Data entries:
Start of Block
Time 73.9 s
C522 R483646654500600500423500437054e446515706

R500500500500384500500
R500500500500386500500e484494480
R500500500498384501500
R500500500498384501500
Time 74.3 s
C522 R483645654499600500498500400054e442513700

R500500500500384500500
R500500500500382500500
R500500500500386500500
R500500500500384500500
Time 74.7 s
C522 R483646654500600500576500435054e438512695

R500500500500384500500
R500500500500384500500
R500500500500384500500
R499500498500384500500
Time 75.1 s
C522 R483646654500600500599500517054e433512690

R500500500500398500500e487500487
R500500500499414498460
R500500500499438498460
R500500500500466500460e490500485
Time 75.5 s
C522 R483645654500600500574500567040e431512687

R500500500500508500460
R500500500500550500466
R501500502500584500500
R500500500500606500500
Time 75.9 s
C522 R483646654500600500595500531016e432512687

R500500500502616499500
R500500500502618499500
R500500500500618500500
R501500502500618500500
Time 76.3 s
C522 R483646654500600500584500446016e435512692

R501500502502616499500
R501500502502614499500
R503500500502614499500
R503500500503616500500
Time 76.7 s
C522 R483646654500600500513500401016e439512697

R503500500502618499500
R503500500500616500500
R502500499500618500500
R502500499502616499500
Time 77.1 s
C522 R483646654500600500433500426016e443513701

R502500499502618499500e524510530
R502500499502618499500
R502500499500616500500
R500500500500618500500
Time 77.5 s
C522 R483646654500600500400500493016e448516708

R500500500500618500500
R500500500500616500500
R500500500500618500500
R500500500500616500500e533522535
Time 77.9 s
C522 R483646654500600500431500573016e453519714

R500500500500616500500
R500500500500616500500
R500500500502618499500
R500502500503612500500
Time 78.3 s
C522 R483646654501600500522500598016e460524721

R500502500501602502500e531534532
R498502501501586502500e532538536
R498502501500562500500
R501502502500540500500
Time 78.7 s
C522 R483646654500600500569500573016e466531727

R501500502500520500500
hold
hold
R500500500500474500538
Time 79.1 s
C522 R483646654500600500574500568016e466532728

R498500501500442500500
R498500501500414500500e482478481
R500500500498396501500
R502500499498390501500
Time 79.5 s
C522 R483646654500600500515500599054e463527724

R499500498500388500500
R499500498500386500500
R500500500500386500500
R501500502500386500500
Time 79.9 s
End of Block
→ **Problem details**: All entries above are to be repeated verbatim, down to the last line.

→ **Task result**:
Time 73.9 s
C522 R483646654500600500423500437054e446515706

R500500500500384500500
R500500500500386500500e484494480
R500500500498384501500
R500500500498384501500
Time 74.3 s
C522 R483645654499600500498500400054e442513700

R500500500500384500500
R500500500500382500500
R500500500500386500500
R500500500500384500500
Time 74.7 s
C522 R483646654500600500576500435054e438512695

R500500500500384500500
R500500500500384500500
R500500500500384500500
R499500498500384500500
Time 75.1 s
C522 R483646654500600500599500517054e433512690

R500500500500398500500e487500487
R500500500499414498460
R500500500499438498460
R500500500500466500460e490500485
Time 75.5 s
C522 R483645654500600500574500567040e431512687

R500500500500508500460
R500500500500550500466
R501500502500584500500
R500500500500606500500
Time 75.9 s
C522 R483646654500600500595500531016e432512687

R500500500502616499500
R500500500502618499500
R500500500500618500500
R501500502500618500500
Time 76.3 s
C522 R483646654500600500584500446016e435512692

R501500502502616499500
R501500502502614499500
R503500500502614499500
R503500500503616500500
Time 76.7 s
C522 R483646654500600500513500401016e439512697

R503500500502618499500
R503500500500616500500
R502500499500618500500
R502500499502616499500
Time 77.1 s
C522 R483646654500600500433500426016e443513701

R502500499502618499500e524510530
R502500499502618499500
R502500499500616500500
R500500500500618500500
Time 77.5 s
C522 R483646654500600500400500493016e448516708

R500500500500618500500
R500500500500616500500
R500500500500618500500
R500500500500616500500e533522535
Time 77.9 s
C522 R483646654500600500431500573016e453519714

R500500500500616500500
R500500500500616500500
R500500500502618499500
R500502500503612500500
Time 78.3 s
C522 R483646654501600500522500598016e460524721

R500502500501602502500e531534532
R498502501501586502500e532538536
R498502501500562500500
R501502502500540500500
Time 78.7 s
C522 R483646654500600500569500573016e466531727

R501500502500520500500
hold
hold
R500500500500474500538
Time 79.1 s
C522 R483646654500600500574500568016e466532728

R498500501500442500500
R498500501500414500500e482478481
R500500500498396501500
R502500499498390501500
Time 79.5 s
C522 R483646654500600500515500599054e463527724

R499500498500388500500
R499500498500386500500
R500500500500386500500
R501500502500386500500
Time 79.9 s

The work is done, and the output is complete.